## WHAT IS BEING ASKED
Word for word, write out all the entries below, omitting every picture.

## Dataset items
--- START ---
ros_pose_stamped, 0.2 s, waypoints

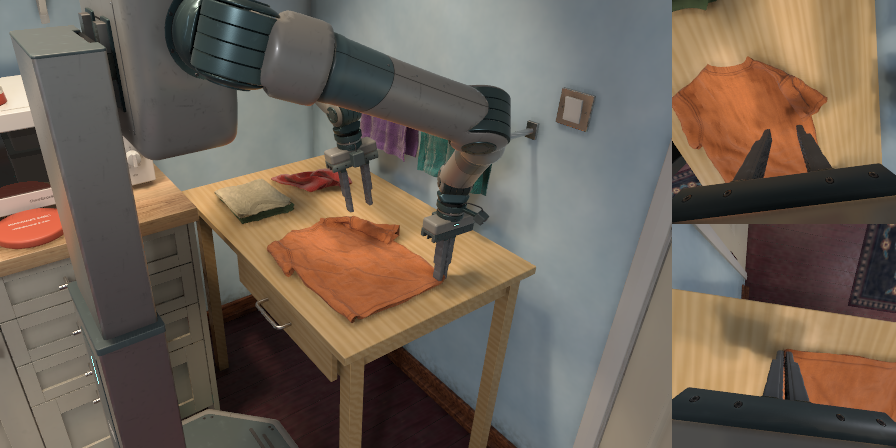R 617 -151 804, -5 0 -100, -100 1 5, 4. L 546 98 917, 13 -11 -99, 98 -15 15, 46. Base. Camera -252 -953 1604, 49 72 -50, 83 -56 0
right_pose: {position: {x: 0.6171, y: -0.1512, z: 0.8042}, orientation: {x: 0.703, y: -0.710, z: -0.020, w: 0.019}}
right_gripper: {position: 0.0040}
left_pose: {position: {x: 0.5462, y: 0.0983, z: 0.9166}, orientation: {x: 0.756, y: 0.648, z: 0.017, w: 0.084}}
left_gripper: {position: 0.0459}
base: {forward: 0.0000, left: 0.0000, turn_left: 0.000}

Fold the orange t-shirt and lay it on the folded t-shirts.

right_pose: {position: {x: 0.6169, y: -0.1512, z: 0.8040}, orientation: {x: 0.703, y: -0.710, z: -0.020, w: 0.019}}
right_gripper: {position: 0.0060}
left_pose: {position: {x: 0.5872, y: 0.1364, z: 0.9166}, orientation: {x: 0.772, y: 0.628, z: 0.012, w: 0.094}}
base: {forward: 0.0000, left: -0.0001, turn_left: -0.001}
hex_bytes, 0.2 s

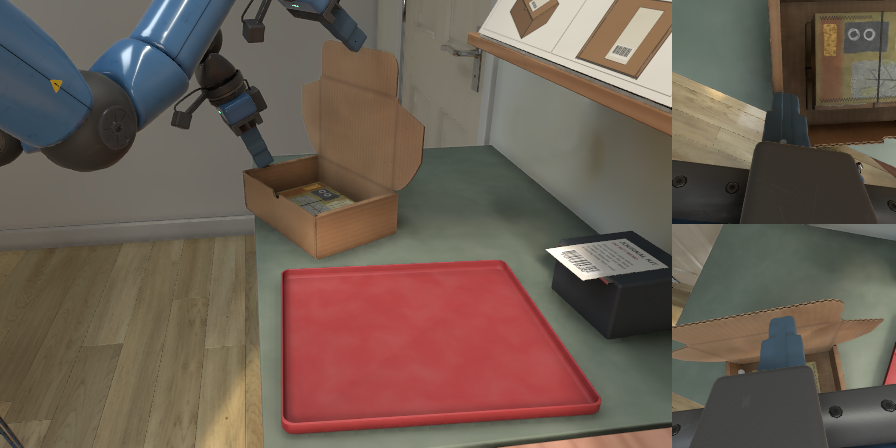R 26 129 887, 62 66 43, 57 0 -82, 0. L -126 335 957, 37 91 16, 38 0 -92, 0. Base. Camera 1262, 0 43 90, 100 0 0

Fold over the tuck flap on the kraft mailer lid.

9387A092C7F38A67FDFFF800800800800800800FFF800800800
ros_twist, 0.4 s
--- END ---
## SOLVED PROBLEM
ros_pose_stamped, 0.2 s, waypoints

R 617 -151 804, -5 0 -100, -100 1 5, 4. L 546 98 917, 13 -11 -99, 98 -15 15, 46. Base. Camera -252 -953 1604, 49 72 -50, 83 -56 0
right_pose: {position: {x: 0.6171, y: -0.1512, z: 0.8042}, orientation: {x: 0.703, y: -0.710, z: -0.020, w: 0.019}}
right_gripper: {position: 0.0040}
left_pose: {position: {x: 0.5462, y: 0.0983, z: 0.9166}, orientation: {x: 0.756, y: 0.648, z: 0.017, w: 0.084}}
left_gripper: {position: 0.0459}
base: {forward: 0.0000, left: 0.0000, turn_left: 0.000}

Fold the orange t-shirt and lay it on the folded t-shirts.

right_pose: {position: {x: 0.6169, y: -0.1512, z: 0.8040}, orientation: {x: 0.703, y: -0.710, z: -0.020, w: 0.019}}
right_gripper: {position: 0.0060}
left_pose: {position: {x: 0.5872, y: 0.1364, z: 0.9166}, orientation: {x: 0.772, y: 0.628, z: 0.012, w: 0.094}}
base: {forward: 0.0000, left: -0.0001, turn_left: -0.001}
hex_bytes, 0.2 s

R 26 129 887, 62 66 43, 57 0 -82, 0. L -126 335 957, 37 91 16, 38 0 -92, 0. Base. Camera 1262, 0 43 90, 100 0 0

Fold over the tuck flap on the kraft mailer lid.

9387A092C7F38A67FDFFF800800800800800800FFF800800800
ros_twist, 0.4 s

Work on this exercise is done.